Experts agree that environmental risk insurance, also known generically as environmental impairment liability, should be a part of any multinational’s enterprise risk management plan. Yet as governments rarely mandate the purchase of this line of insurance, some companies without an obvious potential for environmental risks may be declining this discretionary line of casualty cover during tough economic times—which might be a mistake. It is not only companies that produce or store toxic substances like chemicals or pesticides that can carry exposure to environmental risks and the subsequent hefty price tags associated with cleanup operations and liability claims.

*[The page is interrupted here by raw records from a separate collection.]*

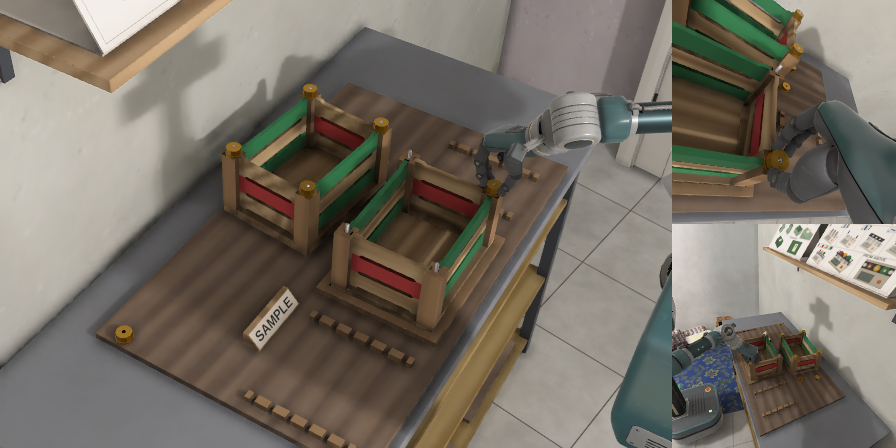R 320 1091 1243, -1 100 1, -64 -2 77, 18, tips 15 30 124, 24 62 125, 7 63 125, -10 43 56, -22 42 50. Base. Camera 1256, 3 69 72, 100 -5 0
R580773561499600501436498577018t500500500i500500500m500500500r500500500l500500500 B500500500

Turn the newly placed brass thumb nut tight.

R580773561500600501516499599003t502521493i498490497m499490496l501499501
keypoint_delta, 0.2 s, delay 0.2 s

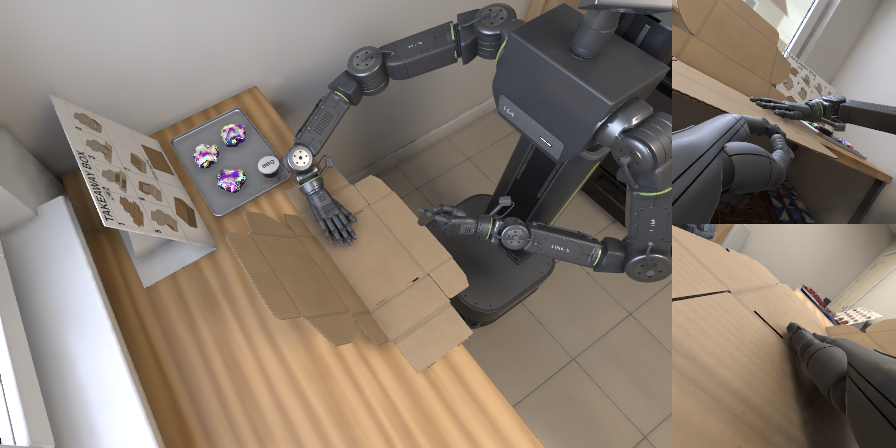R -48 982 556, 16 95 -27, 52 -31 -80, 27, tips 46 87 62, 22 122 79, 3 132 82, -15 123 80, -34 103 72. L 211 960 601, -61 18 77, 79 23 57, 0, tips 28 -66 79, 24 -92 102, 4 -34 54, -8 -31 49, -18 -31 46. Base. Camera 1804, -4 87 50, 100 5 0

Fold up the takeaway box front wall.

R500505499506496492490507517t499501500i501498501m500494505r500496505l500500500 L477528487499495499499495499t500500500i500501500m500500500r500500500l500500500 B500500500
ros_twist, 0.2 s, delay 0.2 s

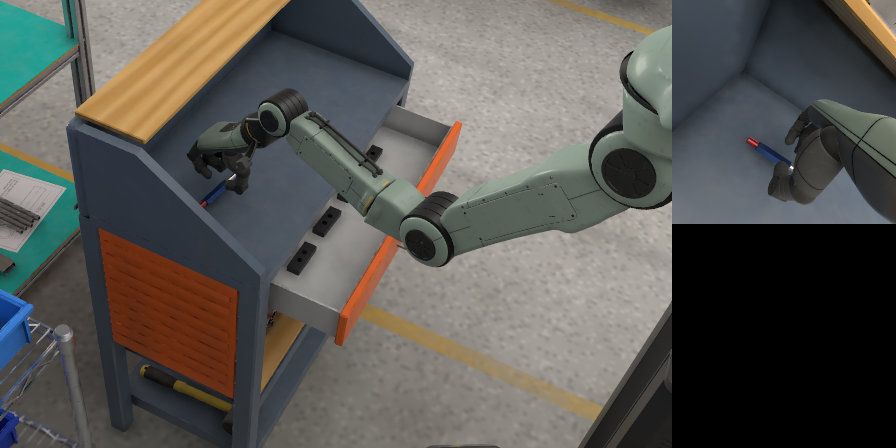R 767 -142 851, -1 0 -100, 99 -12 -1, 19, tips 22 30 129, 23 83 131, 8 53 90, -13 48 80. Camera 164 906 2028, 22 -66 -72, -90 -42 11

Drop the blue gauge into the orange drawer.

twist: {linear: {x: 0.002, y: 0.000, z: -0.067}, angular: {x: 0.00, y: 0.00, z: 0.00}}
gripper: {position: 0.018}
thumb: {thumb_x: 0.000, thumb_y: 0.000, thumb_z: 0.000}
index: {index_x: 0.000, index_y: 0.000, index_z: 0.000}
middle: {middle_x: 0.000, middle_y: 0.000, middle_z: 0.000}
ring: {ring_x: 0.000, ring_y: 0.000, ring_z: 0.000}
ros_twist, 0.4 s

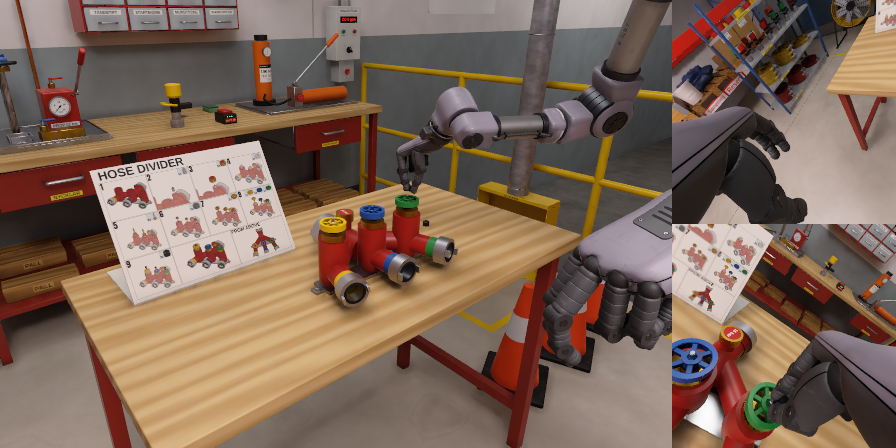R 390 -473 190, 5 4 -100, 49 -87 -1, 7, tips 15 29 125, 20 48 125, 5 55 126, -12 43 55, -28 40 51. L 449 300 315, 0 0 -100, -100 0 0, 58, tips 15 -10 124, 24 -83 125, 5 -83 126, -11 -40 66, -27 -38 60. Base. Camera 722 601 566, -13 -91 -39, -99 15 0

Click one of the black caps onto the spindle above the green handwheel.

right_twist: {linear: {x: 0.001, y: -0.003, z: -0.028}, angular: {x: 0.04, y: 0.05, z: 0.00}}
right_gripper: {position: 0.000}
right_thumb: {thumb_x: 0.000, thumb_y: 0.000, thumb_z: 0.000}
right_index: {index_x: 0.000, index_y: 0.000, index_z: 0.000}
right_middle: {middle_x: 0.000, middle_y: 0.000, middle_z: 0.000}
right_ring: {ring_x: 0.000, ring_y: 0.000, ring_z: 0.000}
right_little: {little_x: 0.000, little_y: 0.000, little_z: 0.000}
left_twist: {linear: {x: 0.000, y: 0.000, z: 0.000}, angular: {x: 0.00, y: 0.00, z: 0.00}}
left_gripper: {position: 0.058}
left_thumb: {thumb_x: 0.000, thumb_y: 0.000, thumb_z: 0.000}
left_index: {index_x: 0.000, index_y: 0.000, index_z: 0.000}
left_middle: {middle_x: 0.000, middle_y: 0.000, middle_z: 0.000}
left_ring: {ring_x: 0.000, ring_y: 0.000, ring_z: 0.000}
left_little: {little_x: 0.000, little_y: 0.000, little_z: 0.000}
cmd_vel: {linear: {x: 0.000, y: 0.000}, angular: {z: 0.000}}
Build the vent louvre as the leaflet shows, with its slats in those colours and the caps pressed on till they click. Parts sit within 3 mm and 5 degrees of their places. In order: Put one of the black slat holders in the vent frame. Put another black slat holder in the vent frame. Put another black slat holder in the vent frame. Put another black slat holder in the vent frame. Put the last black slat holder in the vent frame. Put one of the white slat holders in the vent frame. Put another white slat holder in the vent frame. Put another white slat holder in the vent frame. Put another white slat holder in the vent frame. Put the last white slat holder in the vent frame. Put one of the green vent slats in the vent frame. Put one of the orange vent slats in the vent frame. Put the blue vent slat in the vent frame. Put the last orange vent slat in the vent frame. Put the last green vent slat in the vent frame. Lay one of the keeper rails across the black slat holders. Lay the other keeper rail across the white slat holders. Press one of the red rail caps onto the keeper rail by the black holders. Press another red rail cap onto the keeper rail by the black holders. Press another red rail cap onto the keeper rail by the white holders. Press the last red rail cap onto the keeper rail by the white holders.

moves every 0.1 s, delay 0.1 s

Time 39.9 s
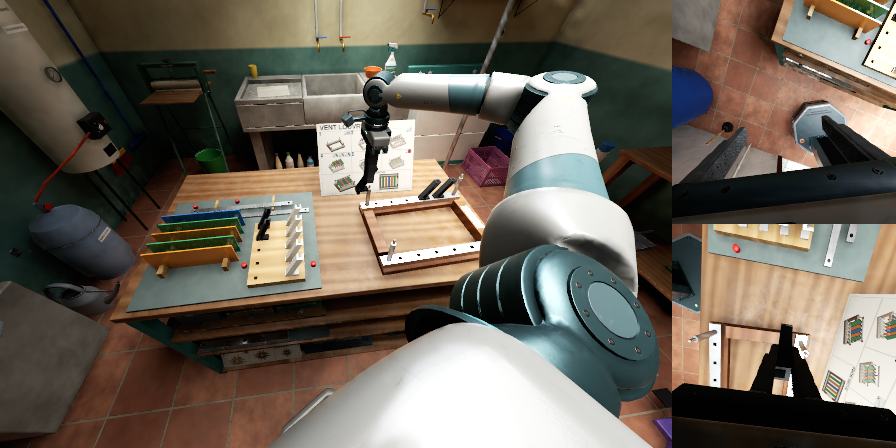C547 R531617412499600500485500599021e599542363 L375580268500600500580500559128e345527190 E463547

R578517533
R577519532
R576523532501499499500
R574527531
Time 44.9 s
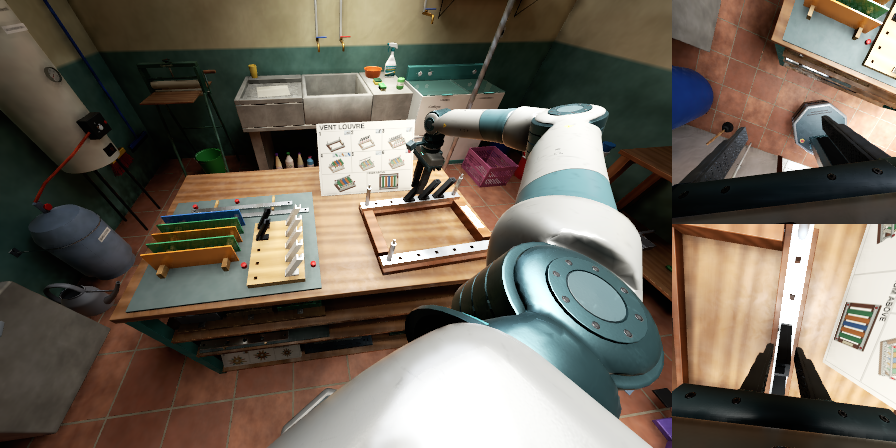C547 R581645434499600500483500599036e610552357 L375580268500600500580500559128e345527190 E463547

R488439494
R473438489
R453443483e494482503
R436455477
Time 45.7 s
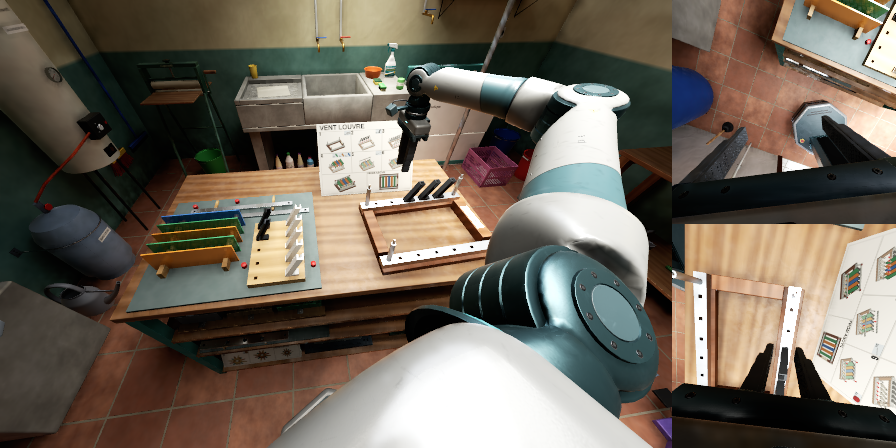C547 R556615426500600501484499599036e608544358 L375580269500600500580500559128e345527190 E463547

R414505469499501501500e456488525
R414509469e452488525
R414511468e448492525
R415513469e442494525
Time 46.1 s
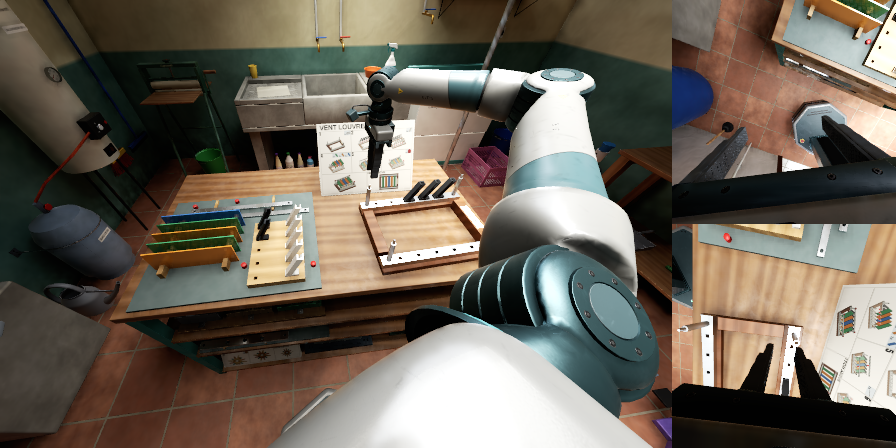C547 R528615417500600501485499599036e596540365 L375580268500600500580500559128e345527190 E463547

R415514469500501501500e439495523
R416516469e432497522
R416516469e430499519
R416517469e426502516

“The C-suite wants the business to weather any event and still prosper,” says Jeffrey Beauman, vice president, all-risk underwriting, at FM Global in Johnston, Rhode Island. As an international property insurer, FM Global does not offer liability cover against environmental risks, but it has always placed a priority on reducing risks through preventive techniques. “[Senior managers] want their risk manager to think broadly about the business and how it could be affected. There could be environmental hazards tied to mundane news…a fire could release toxic materials,” Beauman explains.

Allianz’s Manson adds: “It may not be mandatory to be insured, but there is no maybe about sanctions and government fines for polluting. And these are long-term issues. Toxic wastes may not be found on a site you owned until 20 years later. But you’re still going to be liable [for the pollution.] There’s no maybe about it.”